Tom Reeg, Chief Executive Officer
This is a unique project, as it can be absorbed into a property that yields higher room rates and spending. We can see substantial returns from this investment due to improved product offerings. We will also enhance our food and beverage presence and look for additional ROI without needing substantial capital beyond our historical spending. We believe in our ability to leverage these opportunities for growth and satisfaction. We're keen on implementing these projects to maintain and enhance our strong market position.
Shaun Kelley, Analyst
Hi, good afternoon. I wanted to run a corporate finance question by you. Given the $12.50 free cash flow prediction translating to about a 28% yield, could you discuss when it might be appropriate to shift strategies from paying down debt to perhaps buying back stock?
Tom Reeg, Chief Executive Officer
That's an important question, Shaun. While we want to maintain our focus on deleveraging, we recognize that there will be a point where it makes sense to return capital as part of that free cash flow narrative. I would project this possibility around 2024—at a stage where we see our leverage in a comfortable zone while maintaining an opportunity to grow our investors' returns.
John DeCree, Analyst
Hi, everyone. Thanks for taking my question. Can you provide more clarity on the planned product enhancements with the iGaming app? What will these adjustments enable specifically to generate incremental revenue?
Eric Hession, President, Caesars Sports & Online Gaming
Certainly. Currently, our app directs customers towards the Sportsbook first, making it challenging for casino customers who primarily seek slots to find their preferred games. The new app will allow those customers direct access, enhancing their experience. This will also provide improved marketing capabilities and instant access to game content that will increase engagement. By focusing on casino games up front, we hope to attract more of our core customers who traditionally favor slots, translating to increased revenues.
David Katz, Analyst
With respect to the Las Vegas Strip, do you see the 3-legged stool for digital growth becoming stronger in the coming years, and can you provide visibility into how this could impact total rewards?

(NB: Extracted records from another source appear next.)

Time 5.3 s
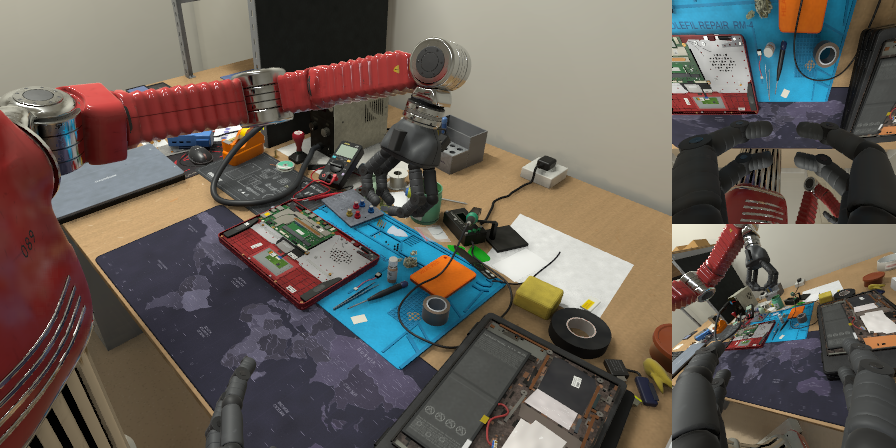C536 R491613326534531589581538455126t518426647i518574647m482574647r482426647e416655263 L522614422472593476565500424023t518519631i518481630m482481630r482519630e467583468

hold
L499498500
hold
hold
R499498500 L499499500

Tom Reeg, Chief Executive Officer
The digital performance and its connection with our total rewards program is critical. Previously, we estimated about $200 million generated externally through the digital segment contributing to brick-and-mortar efforts, and now, it's clear this figure has surpassed and is showing continued growth. We recognize the significance of this relationship as we enhance both traditional and digital businesses. With that, I'm going to let everybody go. Thanks for your time and attention. We'll talk to you next quarter.
Operator, Operator
Thank you. This concludes today's conference call. Thank you for participating. You may now disconnect.